Protein therapeutics are vitally important clinically and commercially, with monoclonal antibody (mAb) therapeutic sales alone accounting for $180 billion in revenue for 2022. In order for these therapies to be safe and effective, their protein components must maintain their three dimensional fold and not aggregate. Nuclear magnetic resonance spectroscopy (NMR) is powerful and diverse tool to characterize this higher order structure of protein therapeutics, because NMR spectra are sensitive to molecular shape and intermolecular interactions as well as chemical structure, and NMR can reproducibly probe this information at atomic resolution.

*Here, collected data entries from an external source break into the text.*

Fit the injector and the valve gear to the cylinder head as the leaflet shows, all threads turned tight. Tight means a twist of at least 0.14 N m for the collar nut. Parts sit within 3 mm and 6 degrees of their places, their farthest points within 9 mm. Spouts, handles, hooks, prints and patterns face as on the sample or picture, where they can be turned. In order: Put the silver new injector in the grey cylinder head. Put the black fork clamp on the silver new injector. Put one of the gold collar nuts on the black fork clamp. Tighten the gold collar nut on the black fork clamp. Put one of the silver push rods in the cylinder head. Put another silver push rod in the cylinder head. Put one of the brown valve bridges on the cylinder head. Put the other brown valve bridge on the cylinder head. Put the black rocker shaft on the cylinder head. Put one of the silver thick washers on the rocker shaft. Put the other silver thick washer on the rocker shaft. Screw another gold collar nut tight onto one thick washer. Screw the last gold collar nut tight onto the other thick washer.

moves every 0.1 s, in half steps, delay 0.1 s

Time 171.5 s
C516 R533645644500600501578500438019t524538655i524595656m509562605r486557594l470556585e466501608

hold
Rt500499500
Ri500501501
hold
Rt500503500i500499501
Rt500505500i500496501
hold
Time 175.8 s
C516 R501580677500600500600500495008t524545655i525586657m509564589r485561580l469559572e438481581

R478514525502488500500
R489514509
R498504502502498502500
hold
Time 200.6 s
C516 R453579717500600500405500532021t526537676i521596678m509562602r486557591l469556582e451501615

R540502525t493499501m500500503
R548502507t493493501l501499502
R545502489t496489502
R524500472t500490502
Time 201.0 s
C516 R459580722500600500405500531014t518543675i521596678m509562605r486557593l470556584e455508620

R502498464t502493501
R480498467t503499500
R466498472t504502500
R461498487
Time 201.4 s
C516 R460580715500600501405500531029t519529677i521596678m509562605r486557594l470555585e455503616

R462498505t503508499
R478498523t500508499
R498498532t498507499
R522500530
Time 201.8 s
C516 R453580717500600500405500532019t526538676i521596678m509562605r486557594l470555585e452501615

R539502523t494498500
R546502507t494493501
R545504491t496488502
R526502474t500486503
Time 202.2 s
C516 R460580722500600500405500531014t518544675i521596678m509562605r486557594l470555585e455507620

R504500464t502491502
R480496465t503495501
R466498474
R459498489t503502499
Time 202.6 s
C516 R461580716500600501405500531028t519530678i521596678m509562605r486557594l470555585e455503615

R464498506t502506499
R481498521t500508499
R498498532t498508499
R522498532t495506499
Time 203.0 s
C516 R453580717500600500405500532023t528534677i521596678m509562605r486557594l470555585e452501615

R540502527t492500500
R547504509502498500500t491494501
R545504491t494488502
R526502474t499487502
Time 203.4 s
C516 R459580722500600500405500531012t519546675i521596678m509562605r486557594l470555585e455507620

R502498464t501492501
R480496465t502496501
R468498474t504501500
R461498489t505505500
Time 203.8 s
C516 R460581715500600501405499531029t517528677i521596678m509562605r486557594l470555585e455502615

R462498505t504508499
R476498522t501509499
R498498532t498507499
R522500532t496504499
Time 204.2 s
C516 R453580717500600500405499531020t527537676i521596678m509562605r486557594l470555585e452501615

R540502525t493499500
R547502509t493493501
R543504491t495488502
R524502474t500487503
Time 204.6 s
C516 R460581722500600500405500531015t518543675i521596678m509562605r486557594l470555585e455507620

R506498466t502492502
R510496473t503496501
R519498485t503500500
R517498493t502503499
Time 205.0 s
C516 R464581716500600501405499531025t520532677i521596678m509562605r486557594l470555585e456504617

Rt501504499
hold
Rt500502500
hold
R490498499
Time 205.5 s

Furthermore, NMR has the advantage that it can be applied non-destructively to protein therapeutics as-formulated, with little or no sample preparation. Intriguingly, since NMR can also be applied to quantify the small molecule mixtures comprising the metabolome, NMR has the potential to characterize the growth metabolomics of the cells used in large scale to manufacture mAbs, and also the cells manufactured in small scale for personalized live cell therapies such as CAR-T cancer treatment. Exploiting NMR for these biomanufacturing needs leads to a series of computational challenges which we review, including metrics of spectral similarity, data handling for applications of principal component analysis (PCA), spectral analysis of mixtures, and identification of spectral features by computer vision and machine learning.